Friday, January 31, 2014

Camera settings and their actual effect.

A friend just bought his first dSLR and immediately started taking pictures to get to know it, which is the best thing to do once you get one. Don't ogle over it; just go out and start taking pictures, while noticing what changes in your photos when you change a setting at a time.

During his first tries though the results didn't go along with the mental images he had. And I'm guessing here that the manual may be at fault a bit. Most often the manual says that you should try and expose the image correctly with the exposure meter. Yes, you should, even the cheapest of the dSLRs now have great sensors and can forgive a step up or down. (A bit underexposed or over exposed. If the circumstances are such that you can't get a perfect exposure, you can fix it later in lightroom or photoshop. Though that should be the last resort...)

Aperture for emphasis.
Manuals most of the time say that the aperture setting is for changing the lens's iris, allow more or less light in and that will make the depth of field shallow or deep. Now i know you'll yell "semantics!" and you'll be right i guess, but it should be the other way around, that the aperture setting allows you isolate a subject or bring everything in focus. I'm putting it like that to make it easier to realize just by reading it from the first time, that if you want to make a single thing stand out, that's what you'll use, instead that "it changes the amount of light through the lens and in doing so makes stuff blurry or not." People tend to think of non-sharp photos when you say blurry, instead of thinking isolated subjects with bokeh.

Shutter speed as a time function.
Same thing with the shutter. It says to keep a fast shutter to avoid shakiness in your photos. Well yeah, if the results came out shaky and you don't have Image Stabilization, tripod or steady hands, using a faster shutter will help with that. But don't think of the shutter as the thing to make your images ... not shaken. Grip the camera firmly, have the shutter button semi pressed and ready to just press it just a tad more to release the shutter and you can do well with a slow shutter speed. You should think the shutter speed as a way to express time instead, add movement and life in a still photograph. There is this thing that people say; that you should keep your shutter speed at, or above the lens's focal length, meaning that you should have 1/50 for a 50mm lens. Let me tell you that you can go handheld a lot lower than that with just a tiny bit of practice and no IS. If you want to capture a car moving fast, you can use lets say 1/200 and get a steady car, with the wheels blurry from spinning, and the trees blurry from you tracking the car. But do that with a human walking and it's just a frozen thing. May as well be standing still. Go for a slower shutter speed, one that will get your subject's limbs just starting to go blurry from movement and then use the aperture to cut down light. Want to isolate the subject as well? Use a lower ISO setting. Don't have a lower ISO setting? Well at that point you'll need to get an ND filter to cut down light I'm afraid. But the point is that there's still a way.

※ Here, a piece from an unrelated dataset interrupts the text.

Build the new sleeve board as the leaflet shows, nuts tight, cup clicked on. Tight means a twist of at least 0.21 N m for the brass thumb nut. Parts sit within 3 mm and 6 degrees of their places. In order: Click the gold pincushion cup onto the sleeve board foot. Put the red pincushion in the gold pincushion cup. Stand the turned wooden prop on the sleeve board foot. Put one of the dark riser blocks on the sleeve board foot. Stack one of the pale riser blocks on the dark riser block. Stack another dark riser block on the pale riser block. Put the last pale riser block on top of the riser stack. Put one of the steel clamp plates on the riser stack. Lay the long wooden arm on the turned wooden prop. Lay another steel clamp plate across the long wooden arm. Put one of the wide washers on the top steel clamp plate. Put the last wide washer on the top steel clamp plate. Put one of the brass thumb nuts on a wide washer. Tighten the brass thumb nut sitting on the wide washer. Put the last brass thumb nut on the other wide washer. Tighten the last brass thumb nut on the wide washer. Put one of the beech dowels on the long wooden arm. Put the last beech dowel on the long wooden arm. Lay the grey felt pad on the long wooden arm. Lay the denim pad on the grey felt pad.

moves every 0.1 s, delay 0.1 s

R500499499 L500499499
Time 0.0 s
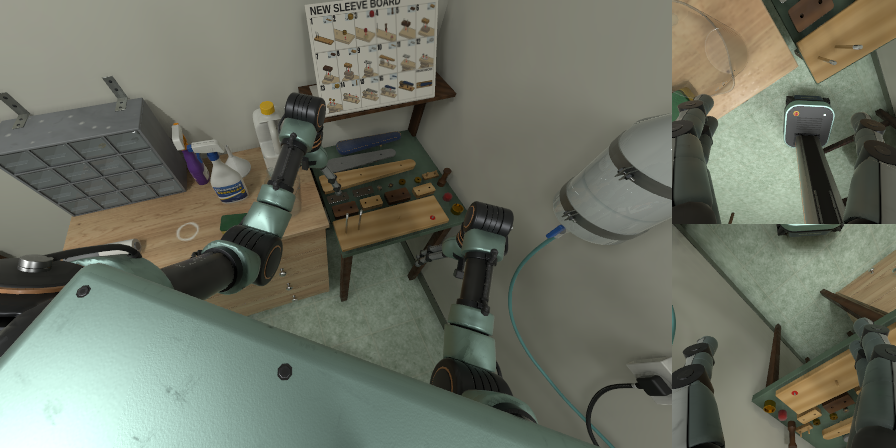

So don't think the settings as the way to get your exposure meter at the center. Instead think of what you want to show in the picture and use the tools for that, there lots of times you'd want to have motion blur.

Tuesday, January 21, 2014

Noobie trap in Unity. (Or "How time flies". Or "Time.deltaTime")

So i wanted to make a small timer in the upper left corner of my small game.
Extremely easy; you just have a variable storing float values and add Time.deltaTime on every frame to it (deltaTime is the time it takes to render a frame.)
Thing is, if you are using something other than "1" in time scale or playing with timeScale to do some slow motion effects, your timer will get out of sync with the real time that has passed. If the timer is to trigger an event in game to happen, no biggie.
If it's for stage scoring or leaderboards though, then the timer needs to be in sync.
So just take into account timeScale. Just divide Time.deltaTime by timeScale to always keep the timer counting in the same speed. (i.e. real speed, the same speed that a wall clock does).